雲梦武照

雲梦武照

赵武是一个乞丐,在这个凭拳头说话的江湖裡,有点兒本事的都可以混口饭吃,实在没办法的才去当乞丐,而乞丐中有本事的就可以加入丐帮,没有进丐帮的,也大多成群结伙,而赵武正是没人要的那種流丐。

这里是沙漠边的小镇,人不多,却因为有不少往来西域與中原的商人,而显得熙熙攘攘的,很热闹。在一处破墙的角落裡,裹着一身破脏布条的赵武坐在那兒,茫然地看着眼前自己油污的的头发。过往之人大都掩鼻而去。

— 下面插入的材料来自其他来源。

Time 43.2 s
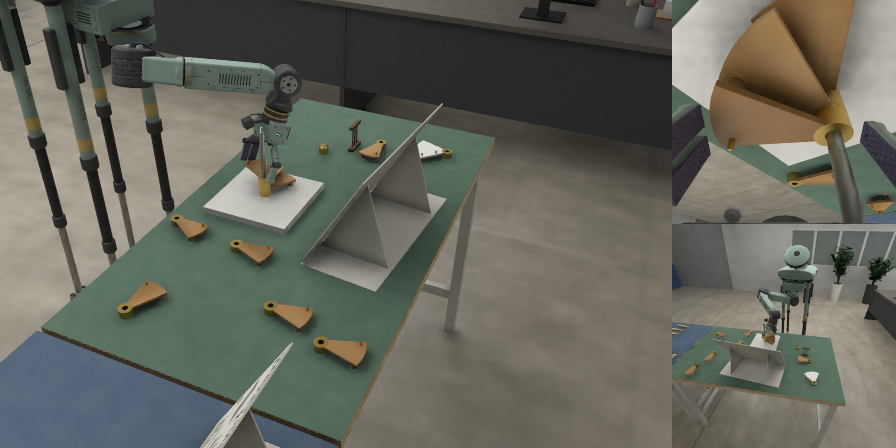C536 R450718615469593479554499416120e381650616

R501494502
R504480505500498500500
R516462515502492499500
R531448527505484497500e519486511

平时有人看他一眼就不错了,但今天却有两个人一直在看他,不,应该说是一直在盯着他,而且还是两个香喷喷的姑娘家。尽管那两位姑娘死死地盯着他,他却还是以为她们在看别处。

不过,他毕竟也是个男人,虽然落魄至此,但曾经也有过那種醉生梦死、寻花问柳的纨绔子弟的生活,所以看见这两个身材婀娜、曲线玲珑的女人,那话兒不由自主地抬起了头。

这两位姑娘可是当今名震天下的雲梦二娇,姐姐叫彩雲,妹妹叫彩梦,是当今武林盟主彩孤明的义女。江湖兒女自然與那些大家闺秀不同,从小便在江湖中闯荡了,有养父武林盟主的名头,再加上她们本身武功也还不错,江湖中人谁不礼让三分?这也更助长了两女的骄傲氣焰,自觉天下无不可为之事。

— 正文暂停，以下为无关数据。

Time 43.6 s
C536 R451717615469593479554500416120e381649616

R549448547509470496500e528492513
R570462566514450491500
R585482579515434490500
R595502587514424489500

最近江湖中出了一个叫彩蝴蝶的淫贼,做恶多端,更可氣者,竟然用堂堂武林盟主的姓氏。天下英雄无不愤恨,誓要锄此祸害,但至今那彩蝴蝶仍是逍遥法外、翩然採花。

雲梦二娇自觉可轻而易举抓住此人,便四处寻访,追踪,有一次竟然看清了那淫贼面目,可惜还是让他跑了。两人不甘心,继续探查,今天正好就来到了此地。

“淫贼,你以为装成乞丐就能骗过我们吗?”彩梦手握宝剑,剑尖直指赵武喉头。

赵武獃獃地歪着头,看着两姐妹氣呼呼的样子,不由得傻笑,那话兒也更挺了。

还是姐姐细心,彩雲目光随即便察觉到赵武裆间那堆烂布条的动静,俏脸微红,娇嗔道:“果是淫贼,没错了。”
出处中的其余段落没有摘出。